This turned out to be one of those days that one usually hears
about from other people or read about in books.
Being late May there was a certain confident expectation about
spending the day on the river. There should be a good Mayfly
hatch to look forward to with all the attendant excitement and
activity and the opportunity to relax in the late spring warmth.
In anticipation of such events my son Jon came down from University
for the day to accompany me and indulge in the prospected sport.
A rare treat for him.
However . . .
It was wet, cold and misty with a leadon overcast sky when we
arrived on the bank. The previous night it had rained almost
continuously and everything was soaking wet and miserable looking,
with no sign of the sun's presence. The temperature was unseasonably
low but, at least the wind was almost non-existent. A small but
All in all it was not what the assembled company expected.
Having tackled up we made our way through the wet grass over the
sodden ground to the island and just above the Copper beech tree.
There is a sad poignancy pervading the stoic optimism of the would-be
Test fly fisherman on a May day such as this. What is there left
for mortals such as these when the Gods have contrived to conspire
against them? It is that inbread belief of Englishmen that summer
is in fact just about to start - in just a moment. It may not appear
obviously imminent, but to those who believe, it is as certain as day
following night. And so it was.
As we surveyed the river, mirror like, with not even the slightest
of ripples to disturb its meandering flow, a Mayfly hatched in front
of us. It hatched, struggled into life and was sucked under the water
before it had travelled 10 feet.
A large trout was on station just up-stream of the beech tree.
Within a quarter of an hour more Mayflies hatched, some taking to the
wing, one or two falling prey to the chap by the beech tree.
Jon tied on a good old traditional Mayfly pattern and cast to this
trout - nothing. He cast again and sploosh! A very solid determined
take visible in all its elements from the rise up from the river
bottom, the mouth opening, the swallowing of the fly, the turn down
and the rolling shake of the head as it sensed resistance.
It was a classic take.
Jon now found himself with a fight on his hands because this fish was
big and strong. There was much dashing about, tugging, twisting and
turning as the line was gradually shortened and it was brought nearer
the net. A momentary panic as some weed managed to wrap itself around
the line just above the trout frightening it into renewed activities.

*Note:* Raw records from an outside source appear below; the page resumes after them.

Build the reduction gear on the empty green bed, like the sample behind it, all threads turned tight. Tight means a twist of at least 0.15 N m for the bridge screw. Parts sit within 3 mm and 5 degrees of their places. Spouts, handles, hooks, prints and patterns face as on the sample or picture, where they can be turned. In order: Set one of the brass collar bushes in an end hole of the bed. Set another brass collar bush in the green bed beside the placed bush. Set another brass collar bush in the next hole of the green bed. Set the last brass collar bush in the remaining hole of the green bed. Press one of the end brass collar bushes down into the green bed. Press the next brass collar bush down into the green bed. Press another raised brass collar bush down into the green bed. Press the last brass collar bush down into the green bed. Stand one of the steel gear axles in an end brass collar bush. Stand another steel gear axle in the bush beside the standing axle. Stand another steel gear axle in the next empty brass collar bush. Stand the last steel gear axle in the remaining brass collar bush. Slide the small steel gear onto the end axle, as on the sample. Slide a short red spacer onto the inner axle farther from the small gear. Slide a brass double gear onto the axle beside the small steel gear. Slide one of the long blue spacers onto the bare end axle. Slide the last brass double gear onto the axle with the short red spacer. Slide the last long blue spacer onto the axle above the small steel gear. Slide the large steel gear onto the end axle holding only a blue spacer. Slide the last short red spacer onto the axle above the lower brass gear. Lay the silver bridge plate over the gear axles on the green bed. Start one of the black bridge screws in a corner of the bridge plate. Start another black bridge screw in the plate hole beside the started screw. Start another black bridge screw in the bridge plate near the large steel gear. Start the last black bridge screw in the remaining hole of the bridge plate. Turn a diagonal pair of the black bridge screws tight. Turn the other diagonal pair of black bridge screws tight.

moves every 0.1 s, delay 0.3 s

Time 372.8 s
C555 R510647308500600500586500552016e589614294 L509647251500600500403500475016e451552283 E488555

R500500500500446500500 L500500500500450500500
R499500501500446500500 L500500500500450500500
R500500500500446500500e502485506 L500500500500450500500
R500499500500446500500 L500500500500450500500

Eventually it was landed and a lovely specimen it was too. Three pounds
eleven ounces of beautifully formed and coloured trout. What a way to
start the day, second cast with the chosen Mayfly and a take by a large
trout. Summer was indeed about to begin.
Although the weather was not showing any inclination to improve there
were quite a few Mayfly coming off the water and there were trout rising
to them. Whilst Jon wandered about reaquainting himself with the beats
I sat quietly watching the river up-stream of the beech to where some
just submerged weed was causing an eddy on the surface. Every now and
again a nose broke the surface and dragged a passing Mayfly under.
When Jon returned I pointed this fish out to him. He put his fly to
it and it rose, seamingly to prick its nose on the hook. Whatever
the event it pushed the fly with its nose, turned with a rush and
was gone. Although we waited some time it didn't show again. Jon
went off to fish from the wall and I remained in speculative
contemplation, wondering why I could see my breath condensing in
clouds like it was a winter's day. The temperature had dropped quite
appreciably during the morning but, even cold though it was, the flies
were still hatching and being taken by the trout.
I noticed that the trout we had put down was now feeding again, and
when Jon came back I took my rod and put a Mayfly to it. The second
time over it, it took and a one and a half pound fish was landed.
I moved over to the garden wall, watching Jon as he attempted to
interest the rising trout in his artificial offering instead of in
the plentiful supply of naturals that were appearing all over the river.
The river really was a wonderful sight. It was flat calm, no wind
disturbing the surface and Mayfly after Mayfly floating down like
miniature sailing barges. A privilege to witness such a scene.
The trout were going mad taking fly after fly, but they showed
little predilection to take the artificial.
We stopped for a bite of lunch in coincidence with a short rain shower.
Whilst so occupied we decided, by observation, that all the trout
appeared to single out the most upright of flies for their meals.
Jon opined that a Mayfly pattern with large wings might be the very
thing needed to ensure success. After lunch, with the temperature
rising and the lightening sky producing much more acceptable conditions,
he tied on such a fly and wandered off to the top of the garden wall
to rejoin battle with a fish that was feeding under the Yew tree.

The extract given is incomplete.